In this flashcard, we are going to look at the Quicksort algorithm.
What is Quicksort?
- Quicksort is an efficient, recursive, divide-and-conquer sorting algorithm.
How does the Quicksort algorithm work?
- First, the algorithm selects a pivot element.
- Next, the algorithm sorts the two sub-arrays that lay to the left and the right from the pivot element. The algorithm iterates through the elements of the sub-arrays and places them either to the left or the right from the pivot depending on whether they are greater or less than the pivot element.
- Finally, the sub-arrays are sorted similarly (recursion).
What is the time complexity of the Quicksort algorithm?
- Best O (n log n)
- Average O (n log n)
- Worst O (n^2)
What is the space complexity of the Quicksort algorithm?
- O (n log n)
Is Quicksort a stable algorithm?
- No, Quicksort belongs to the group of unstable sorting algorithms.
What does a “stable sorting algorithm” mean?
- Stable sorting algorithms preserve the order of input elements.
Provide an implementation of the Quicksort algorithm in C#.
void quicksort(ref int[] array, int firstIndex, int lastIndex)
{
if (array == null || array.Length < 2 || firstIndex == lastIndex) return;
// select pivot
int pivot = lastIndex;
// sort against pivot
for (int i = firstIndex; i < pivot; i++)
{
if (array[i] >= array[pivot])
{
int tmp = array[i];
array[i] = array[pivot - 1];
array[pivot - 1] = array[pivot];
array[pivot] = tmp;
pivot--;
i--;
}
}
// sort left side
if (pivot > firstIndex)
quicksort(ref array, firstIndex, pivot - 1);
// sort right side
if (pivot < lastIndex)
quicksort(ref array, pivot + 1, lastIndex);
}
The implementation is pretty simple. We work with the original array without copying during the sorting. Therefore, we need two pointers (firstIndex and lastIndex) that indicate which part of the array we are currently sorting.
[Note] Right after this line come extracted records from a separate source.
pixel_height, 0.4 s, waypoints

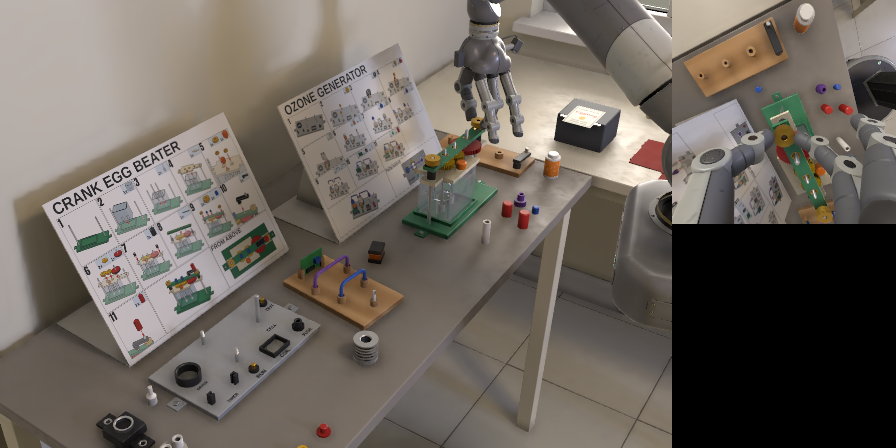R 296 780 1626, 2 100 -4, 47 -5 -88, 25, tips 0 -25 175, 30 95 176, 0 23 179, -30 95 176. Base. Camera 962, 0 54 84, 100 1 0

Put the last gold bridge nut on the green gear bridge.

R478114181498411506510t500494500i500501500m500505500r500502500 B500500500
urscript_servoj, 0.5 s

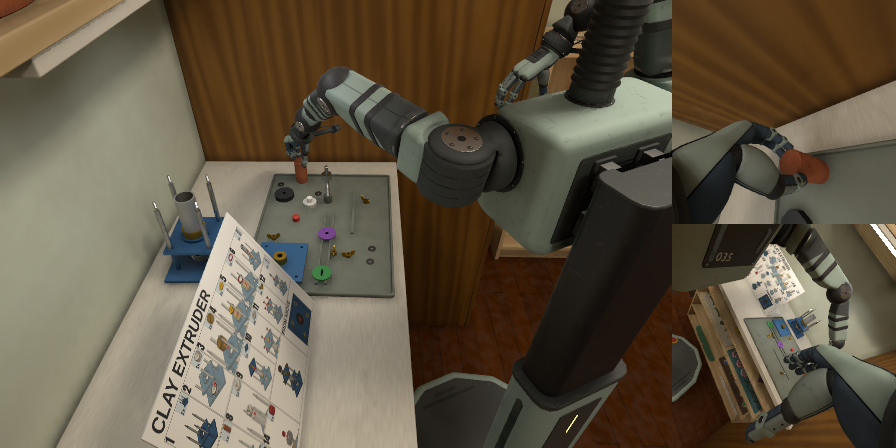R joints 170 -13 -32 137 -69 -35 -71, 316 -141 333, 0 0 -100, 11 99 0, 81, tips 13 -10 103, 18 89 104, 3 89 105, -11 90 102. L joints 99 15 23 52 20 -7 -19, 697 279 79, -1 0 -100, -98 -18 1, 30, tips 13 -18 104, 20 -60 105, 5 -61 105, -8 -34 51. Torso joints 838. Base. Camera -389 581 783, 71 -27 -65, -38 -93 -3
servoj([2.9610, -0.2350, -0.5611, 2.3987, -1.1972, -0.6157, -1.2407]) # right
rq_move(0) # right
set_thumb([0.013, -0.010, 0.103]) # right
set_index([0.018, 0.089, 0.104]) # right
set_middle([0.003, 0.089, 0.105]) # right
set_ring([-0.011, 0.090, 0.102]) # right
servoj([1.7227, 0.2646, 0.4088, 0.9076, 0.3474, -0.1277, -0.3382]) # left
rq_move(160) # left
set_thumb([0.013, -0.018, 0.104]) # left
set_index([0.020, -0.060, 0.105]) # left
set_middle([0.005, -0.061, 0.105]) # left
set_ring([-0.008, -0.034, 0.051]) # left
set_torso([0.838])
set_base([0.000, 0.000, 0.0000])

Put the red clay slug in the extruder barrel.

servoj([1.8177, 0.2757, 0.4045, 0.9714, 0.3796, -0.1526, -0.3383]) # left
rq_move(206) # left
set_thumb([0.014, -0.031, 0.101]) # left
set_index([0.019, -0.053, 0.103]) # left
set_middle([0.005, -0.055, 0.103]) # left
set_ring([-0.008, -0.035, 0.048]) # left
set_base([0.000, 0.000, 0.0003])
At the very beginning, we check the validity of the input. If the check fails, then we return without doing anything.
In the next step, we define the pivot element by simply selecting the last one. Subsequently, we sort the left sub-array against the pivot element. If an element is less than the pivot element, then we keep it where it is. Otherwise, we put it right behind the pivot.
Finally, we sort the sub-arrays that lay to the left and the right from the pivot element using the same method.